457 plans are like 401K plans, except for government workers. For those who are eligible, using this calculator will help you determine if investing in a 457 savings plan could result in a more secure and more enjoyable retirement. With generous employment matches all the way to age 65, it looks like a pretty sweet retirement for those who go this route!


This guest post was written by Heather Johnson, a freelance business, finance and credit writer, as well as a regular contributor for BusinessCreditCards.com site for comparing small business credit cards. She welcomes questions, comments, and freelancing job inquiries at her email address heatherjohnson2323@gmail.com

Image Credit: DKImages.com

Copyright © 2008 The Digerati Life. All Rights Reserved.

{ 10 comments… read them below or add one }

Mrs. Micah February 22, 2008 at 4:48 pm

Heh 79.4 years. My parents’ health really pulled down my “score.”

RacerX February 22, 2008 at 7:26 pm

Great post! Thank you so much for the tools!

Colonel Cash February 23, 2008 at 5:37 am

Thanks for the information. I’ll be the life expectancy calculator is getting a lot of use with this post!

Super Saver February 23, 2008 at 5:49 am


Wow life is getting complicated. Feels like too many calculators are needed to get a financial situation “right” 🙂

Seriously, I think calculators can sometimes be misleading if one doesn’t understand the basis for the estimate or how to use the info.
In most cases, I prefer ranges and scenarios versus a single number. Hmm…probably a topic of a future post 🙂

Silicon Valley Blogger February 24, 2008 at 9:16 am

@Super Saver,

True that without context, calculators may give you inaccurate ideas. But I guess having some idea is better than nothing. A ballpark financial figure is something I may still be able to work with. But you’re right, calculators may come across as a “one size fits all” remedy but I look at them more as simple utilities to enhance my financial projections.

Andy February 24, 2008 at 2:42 pm

Oh! – You missed out my favrote! http://www.whatsthecost.com Great for helping getting out of debt!

her every cent counts February 26, 2008 at 1:07 pm

love, love, love this post.

my favorite part “dead useful.”

That roth ira calculator inspired me to put $300 of my latest paycheck deposit into my 2008 Roth.

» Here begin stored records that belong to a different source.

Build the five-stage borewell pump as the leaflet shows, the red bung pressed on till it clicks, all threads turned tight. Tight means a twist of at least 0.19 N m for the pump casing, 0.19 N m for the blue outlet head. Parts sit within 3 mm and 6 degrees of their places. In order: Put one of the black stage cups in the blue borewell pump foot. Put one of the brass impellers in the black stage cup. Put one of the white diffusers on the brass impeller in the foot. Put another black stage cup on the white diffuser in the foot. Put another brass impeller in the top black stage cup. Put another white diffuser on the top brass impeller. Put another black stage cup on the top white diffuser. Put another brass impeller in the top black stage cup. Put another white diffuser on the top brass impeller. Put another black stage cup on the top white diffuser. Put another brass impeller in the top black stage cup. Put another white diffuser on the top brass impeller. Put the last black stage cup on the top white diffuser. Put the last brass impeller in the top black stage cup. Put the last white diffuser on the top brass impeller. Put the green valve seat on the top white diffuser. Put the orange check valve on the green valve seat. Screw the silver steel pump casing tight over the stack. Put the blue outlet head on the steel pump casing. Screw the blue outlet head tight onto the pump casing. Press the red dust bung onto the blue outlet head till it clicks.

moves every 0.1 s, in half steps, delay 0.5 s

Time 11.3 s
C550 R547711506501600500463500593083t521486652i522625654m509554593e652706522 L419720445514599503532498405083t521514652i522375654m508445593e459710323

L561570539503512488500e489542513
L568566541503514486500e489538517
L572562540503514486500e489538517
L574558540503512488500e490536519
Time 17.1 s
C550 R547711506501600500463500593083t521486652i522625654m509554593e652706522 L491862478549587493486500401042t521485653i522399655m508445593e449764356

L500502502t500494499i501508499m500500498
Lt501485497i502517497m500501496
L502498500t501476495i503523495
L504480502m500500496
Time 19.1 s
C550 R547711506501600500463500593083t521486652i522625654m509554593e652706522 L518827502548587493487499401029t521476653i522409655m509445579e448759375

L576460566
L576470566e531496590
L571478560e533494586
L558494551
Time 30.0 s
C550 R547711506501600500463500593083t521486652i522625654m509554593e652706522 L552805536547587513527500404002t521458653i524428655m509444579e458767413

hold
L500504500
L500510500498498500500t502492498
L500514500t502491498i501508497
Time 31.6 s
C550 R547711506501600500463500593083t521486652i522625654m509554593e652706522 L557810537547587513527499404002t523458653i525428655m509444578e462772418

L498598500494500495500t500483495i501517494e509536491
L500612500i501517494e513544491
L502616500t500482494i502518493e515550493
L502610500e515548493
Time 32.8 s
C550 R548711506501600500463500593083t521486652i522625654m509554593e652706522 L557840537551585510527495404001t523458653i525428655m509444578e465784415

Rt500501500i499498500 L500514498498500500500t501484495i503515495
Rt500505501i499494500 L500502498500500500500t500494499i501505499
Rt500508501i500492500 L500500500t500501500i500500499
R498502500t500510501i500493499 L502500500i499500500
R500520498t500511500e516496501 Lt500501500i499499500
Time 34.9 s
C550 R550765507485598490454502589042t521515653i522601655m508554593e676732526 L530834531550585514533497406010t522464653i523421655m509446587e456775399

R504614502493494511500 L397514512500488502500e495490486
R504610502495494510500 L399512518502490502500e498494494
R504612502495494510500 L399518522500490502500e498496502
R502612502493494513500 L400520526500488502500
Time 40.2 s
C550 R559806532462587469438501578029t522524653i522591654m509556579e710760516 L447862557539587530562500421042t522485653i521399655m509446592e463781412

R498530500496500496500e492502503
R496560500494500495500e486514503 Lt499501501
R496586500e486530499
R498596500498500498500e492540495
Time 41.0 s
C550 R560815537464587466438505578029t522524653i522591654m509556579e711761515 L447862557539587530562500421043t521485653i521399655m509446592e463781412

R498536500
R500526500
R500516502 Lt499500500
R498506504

Thanks!

savingadvice March 18, 2008 at 5:01 pm

I found the calculators very interesting especially the cost of living one, even if you aren’t really considering moving it is still very interesting to see the comparisons.

Harei June 8, 2008 at 7:33 pm

For your information, there is a great little online personal budgeting website that is totally free and truly anonymous. It lets you open your private budget account with just your e-mail and asks nothing more from you.

You are immediately given a great looking, easy to use straight forward budget page, and you can also generate monthly reports to your e-mail for safe keeping before end-of-month closing and starting a new month. The budget categories are not user modifiable but the set is very rich and flexible covering just about any practical category plus a few catch all miscellaneous category, not a bad deal for a free utility. And there is an instant super easy to use online users billboard that holds discussions among users and the developer too.

The website is at:

Happy budgeting.

EZ July 18, 2009 at 6:25 pm

My investment goal: keep asset allocation balanced. Maintain 70% equities to 30% bonds/ cash unless we get a significant correction. Then, go to 80% equities and 20% bonds/ cash. Otherwise, invest all cash over 30% at the end of each month at Zecco. com.